Several issues should be considered before assuming that TTR has a causal or even direct relation with dementia. First, TTR could be related to individual blood pressure variability (BPV). Patients with high BPV may deviate from the BP range even if properly treated and monitored. Several studies have shown a relationship between BPV and risk of dementia⁷ or cognitive impairment, including those using the SPRINT MIND data.⁸ Future studies should analyze precisely the relationship between the TTR index and BPV and adjust for BPV to know the residual risk of dementia related to TTR. Accounting for variability would also bring us closer to an understanding of possible mechanisms. TTR encompasses average BP and BPV; however, it does not provide information about the amplitude of BP changes (Figure).

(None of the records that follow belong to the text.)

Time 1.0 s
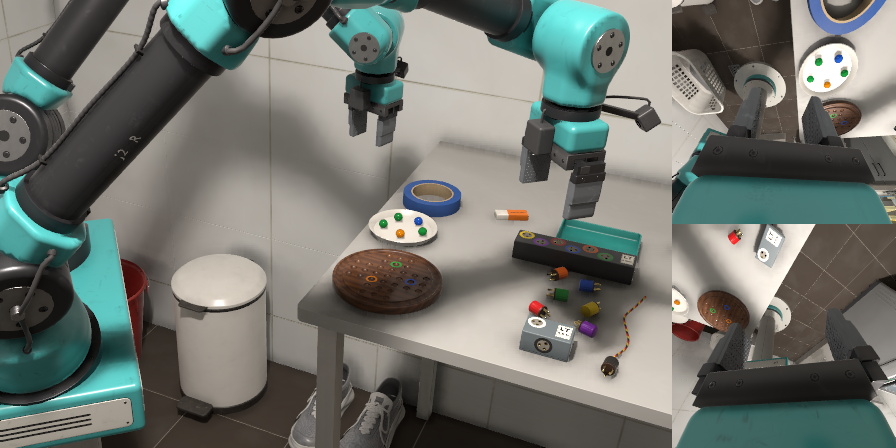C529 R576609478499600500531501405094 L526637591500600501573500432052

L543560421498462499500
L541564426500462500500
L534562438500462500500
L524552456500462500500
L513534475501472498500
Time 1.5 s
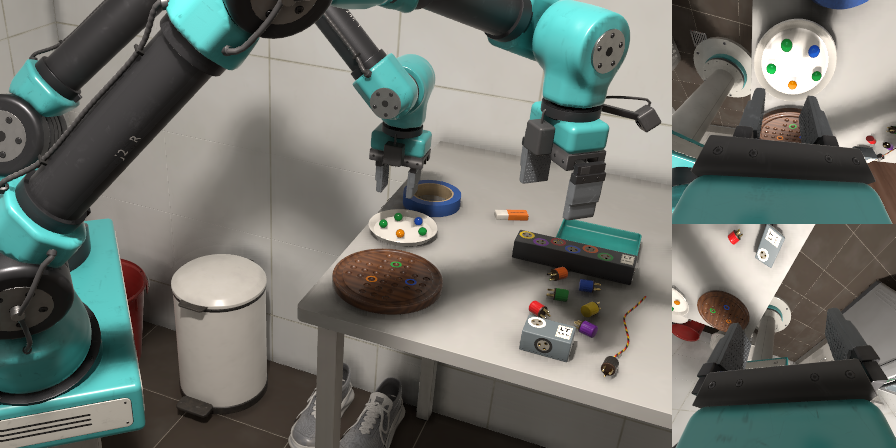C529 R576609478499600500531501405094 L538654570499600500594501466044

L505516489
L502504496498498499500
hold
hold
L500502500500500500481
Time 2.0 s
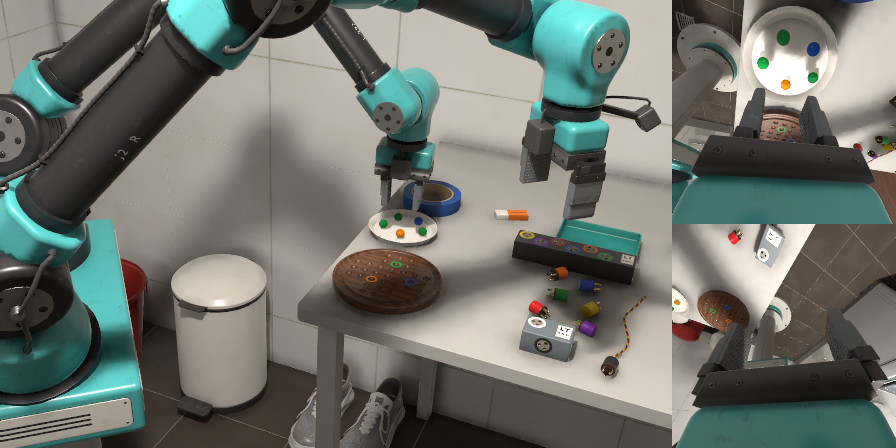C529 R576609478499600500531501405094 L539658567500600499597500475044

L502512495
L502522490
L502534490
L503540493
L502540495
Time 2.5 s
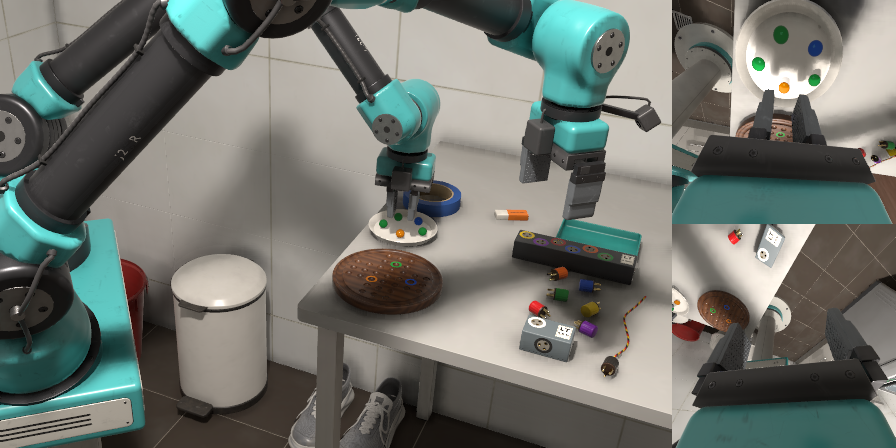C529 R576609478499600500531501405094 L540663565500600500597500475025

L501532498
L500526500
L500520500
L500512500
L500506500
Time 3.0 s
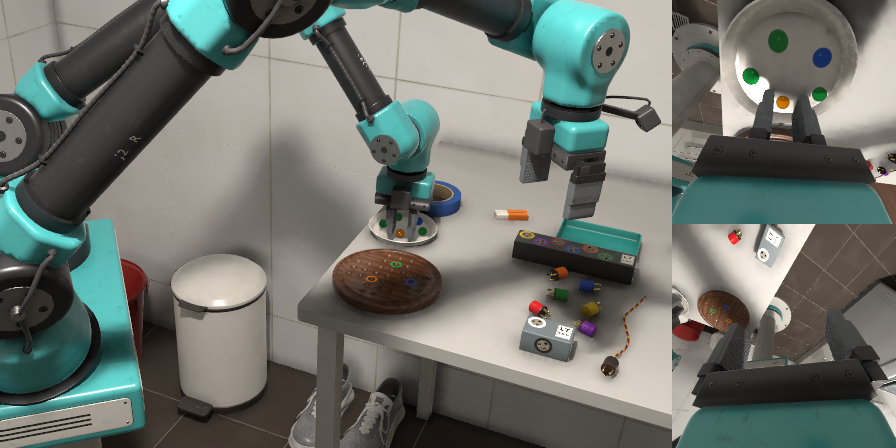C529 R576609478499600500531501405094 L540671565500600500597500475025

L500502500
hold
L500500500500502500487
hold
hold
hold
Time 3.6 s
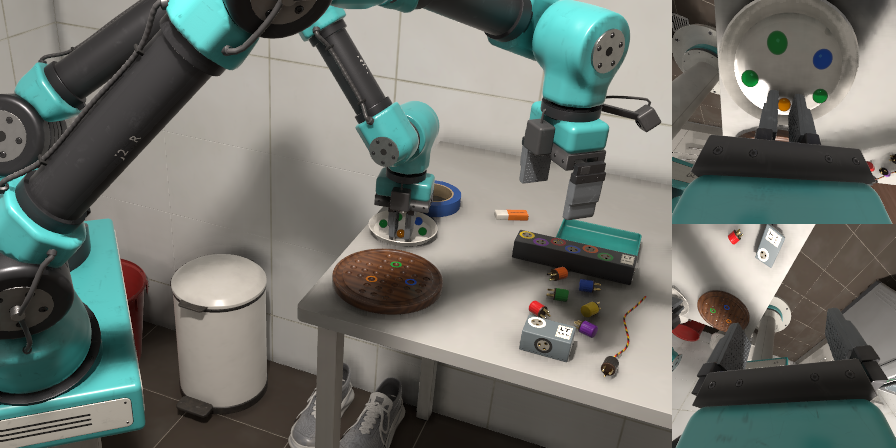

If TTR is still significantly related to outcome after adjusting for BPV, it might suggest that the length of time when vessel walls are subjected to mechanical stress from increased pressure is critical. If, on the contrary, the association disappears, it is likely that cerebral blood flow fluctuations and hypoperfusion due to impaired flow regulation play a role. Second, reverse causality cannot be ruled out. The pathological process of dementia extends over several years or even decades. Since neuronal loss can affect the entire central nervous system, including structures involved in BP regulation, the association between TTR and dementia could be bidirectional. Future studies with longer follow-up and a larger number of events could help to rule out reverse causality, or to at least measure its impact.

Third, residual confounding is always possible in observational studies, even if they are based on data extracted from a randomized trial like the current analysis of Li et al. Despite their careful analysis, variables that play a major role in dementia such as education or the ApoE4 polymorphism (which could therefore modify the association between TTR and dementia) were not taken into account in the models.

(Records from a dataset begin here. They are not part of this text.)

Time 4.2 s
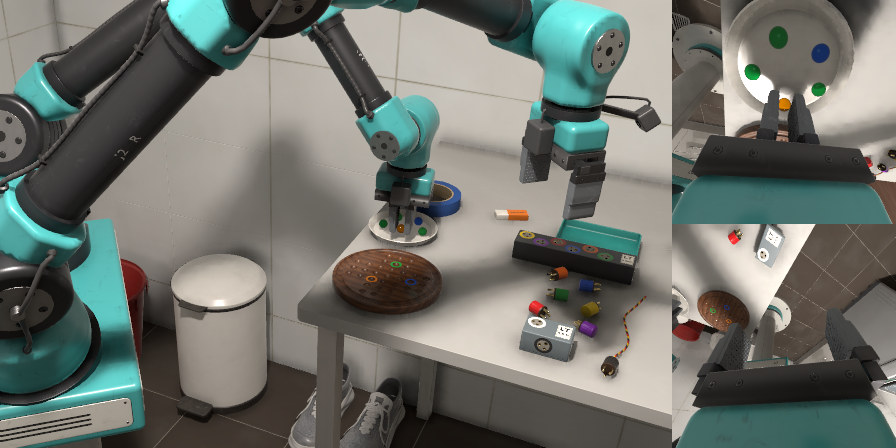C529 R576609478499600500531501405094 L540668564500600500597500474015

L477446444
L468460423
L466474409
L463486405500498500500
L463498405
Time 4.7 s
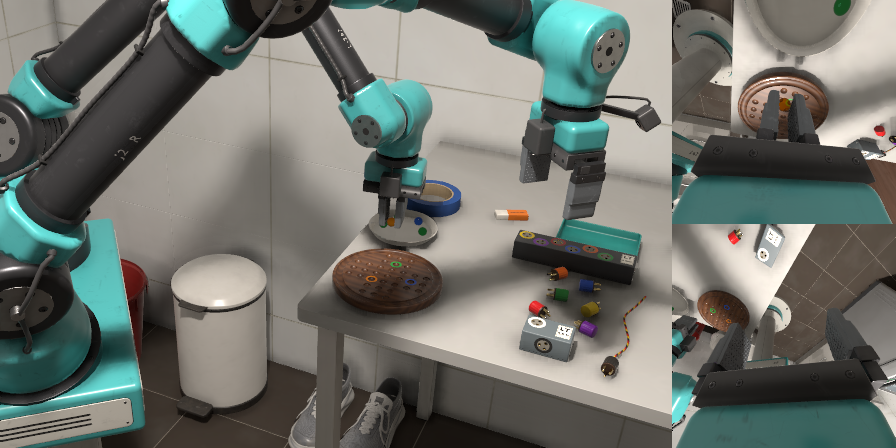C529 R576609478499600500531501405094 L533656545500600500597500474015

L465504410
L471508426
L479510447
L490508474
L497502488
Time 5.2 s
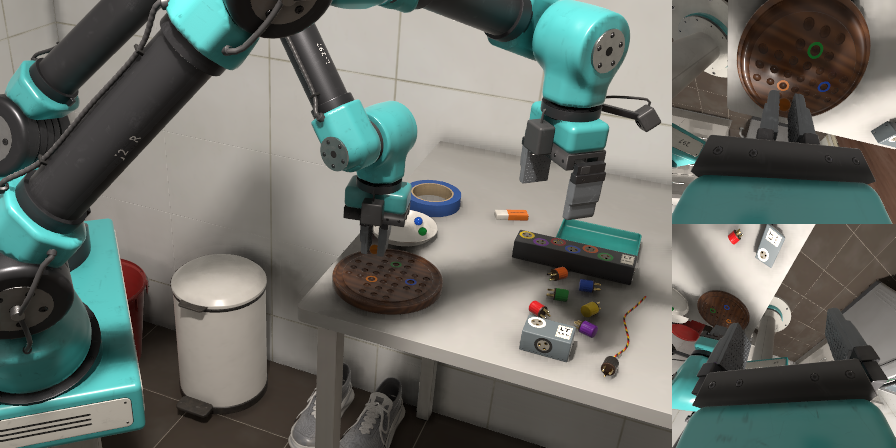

Despite these uncertainties, which need to be addressed in future studies to clarify the relationship between TTR and dementia, this index could nevertheless be of potential prognostic value for clinicians. Even if the TTR index covers a complex and possibly noncausal association with dementia, it could represent a useful prognostic marker of dementia risk for clinicians. TTR has some interesting features as it combines both BPV, and appropriate ranges of BP, and it is easy to calculate over a period of a few months. Analyzing its prognostic value would require new studies with an entirely different methodology and design than analytical studies like the current study of Li et al.

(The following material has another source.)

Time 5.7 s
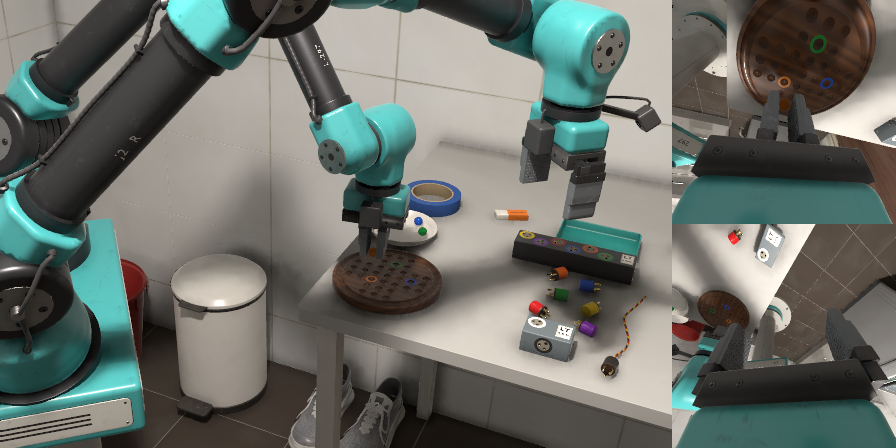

Even with these limitations, the article by Li et al opens a new field of investigation into the complex relationship between hypertension and dementia. The association between the TTR index and the risk of dementia must now be confirmed in other studies with large samples, if possible; cerebral magnetic resonance imaging scans; longer follow-ups; and the inclusion of both cognitive decline and dementia analysis. Only after this replication, and the assessment of the prognostic value of TTR on dementia risk, will it be possible to assess the true value of the TTR index. The question of the relationship between hypertension and dementia is of such importance in terms of prevention that any new hypothesis is worth pursuing.